Most Arabs were hurting under the Ottoman Empire and couldn't pay the taxes and weren't doing well as farming goes.  They were only too happy to sell at very exhorbitant prices, but the Jews paid it since the land was so holy to them. So there are land records.  More often, the Arabs need the records for proof of living on the land, and can take their case-if there is one-to the highest supreme court in Israel-now under it's own problems. Israel's laws are the hardest of all countries to follow as some of the laws are on the books and so ancient; ask any American lawyer who tried to work in Israel. There's Ottoman law, still in use; Israel law, etc.     

  Baron Edmund de Rothchild (1845-1934) from a family of financiers and philanthropists  of Frankfort-on-Main in Germany where his ancestors lived from the 16th century onwards.  The "House of Rothchild" became well known.  Edmund was from the French line.  Luckily, Edmund and wife Adele, another Rothchild, was interested in intellectual and artistic pursuits and had a great art collection.  They were attached to Jewish religious traditions.  They had large donations from the few wealthy Jews in the Diaspora, like Baron Edmond de Rothschild.

  The first Zionist pioneers in Palestine appealed to him for financing  in the early 1880s to save them from financial collapse.  He continued to support Palestinian colonization unostentatiously and gradually taking under his protection all the new settlements, which would have had to be liquidated had it not been for his aid.  Altogether, he bought 125,000 acres in Palestine and is to be credited with the settlement of Galilee and Samaria.  In 1900,  he transferred the management of the colonies to ICA, and then from 1924, to PICA.  In his last years, he cooperated with Chaim Weizmann and Nahum Sokolow and in 1929 at the time of terrible rioting became honorary president of the Jewish Agency.  He's buried at Zikhron Yaaaov -reinterred, in 1954.                                          


Jewish National Fund (קֶרֶן קַיֶּימֶת לְיִשְׂרָאֵל‎, Keren Kayemet LeYisrael; previously הפאנד הלאומי‎, Ha Fund HaLeumi) is a non-profit organization founded in 1901 to buy and develop land in Ottoman Syria (later Mandatory Palestine, subsequently Israel and the Palestinian territories) for Jewish settlement. By 2007, it owned 13% of the total land in Israel. Since its inception, the JNF says it has planted over 240 million trees in Israel.
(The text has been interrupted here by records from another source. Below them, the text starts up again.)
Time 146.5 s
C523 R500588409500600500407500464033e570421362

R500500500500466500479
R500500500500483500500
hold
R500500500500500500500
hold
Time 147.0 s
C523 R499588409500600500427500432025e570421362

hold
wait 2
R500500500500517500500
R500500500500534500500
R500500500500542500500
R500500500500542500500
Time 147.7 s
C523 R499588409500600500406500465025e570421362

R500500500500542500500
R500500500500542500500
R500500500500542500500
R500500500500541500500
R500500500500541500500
It has also built 180 dams and reservoirs, developed 250,000 acres (1,000 km2) of land and established more than 1,000 parks.  And we've witnessed the Arabs purposely flying kites lit with fire in order to cause forest fires and fires on farms such as wheat fields. That doesn't cause love for the Arabs.  Israel was attacked

5. Wars Fought to Keep the Land:

  A. The War of Independence from 29 November 1947 to 1949:  Arabs refused to accept its very existence, attacked 5 minutes after announcement of birth. First, units of Arab irregulars crossed into the country from Syria, Lebanon and Egypt to reinforce local Arabs in their attacks upon Jewish localities and in an attempt to block the main roads.  
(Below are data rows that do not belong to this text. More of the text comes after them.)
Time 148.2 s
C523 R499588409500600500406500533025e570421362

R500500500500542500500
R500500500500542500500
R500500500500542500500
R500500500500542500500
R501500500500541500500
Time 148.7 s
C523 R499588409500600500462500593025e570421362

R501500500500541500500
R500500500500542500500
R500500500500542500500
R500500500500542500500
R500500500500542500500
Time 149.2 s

Then on May 14, 1948, day of birth, Israel was invaded by the regular armies of Egypt, Transjordan, Iraq, Syria and Lebanon and a Saudi-Arabian contingent.  General of the Arab League, Azzam Pasha,  said, "This will be a war of extermination and a momentous massacre which will be spoken of like the Mongolian massacres and Crusades."  

 B. the Sinai War from 29 October until 5 November 1956

 C. The Six Day War from 5th to 11th June 1967

 D. The War of Attrition from 1968 to 7-8 August 1970-never peaceful, with forays into Israel, engaging in acts of terrorism and sabotage.   Clashes along frontier lines with Arab terrorist organizations (fidayun) who was supported by Arab governments.  
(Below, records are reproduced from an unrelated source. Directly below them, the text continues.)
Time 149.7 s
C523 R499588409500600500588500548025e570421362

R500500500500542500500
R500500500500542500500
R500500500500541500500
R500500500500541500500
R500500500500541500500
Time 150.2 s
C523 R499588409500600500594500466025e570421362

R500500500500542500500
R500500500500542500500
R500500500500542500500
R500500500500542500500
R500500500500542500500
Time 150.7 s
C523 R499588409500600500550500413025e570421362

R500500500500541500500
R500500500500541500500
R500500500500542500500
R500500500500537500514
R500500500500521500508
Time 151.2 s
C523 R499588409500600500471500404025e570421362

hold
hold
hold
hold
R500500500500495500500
 E. Yom Kippur War, 6 October to 26 October 1973.  Hit on Jewish holiest day of year, people in synagogues on a 25 hour fast...Israeli soldiers at their weakest.  

Besides all out wars, there have been so many attacks that Israel has had to enter Gaza to stop them. 

Despite it all: all the tsuris that has hit this teeny country, they have made a name for themselves giving the world some of their talent showing they are a people worth keeping. 

  

Resource; 

Facts About Israel, published by the Division of Information, Ministry for Foreign Affairs, Jerusalem.  1973.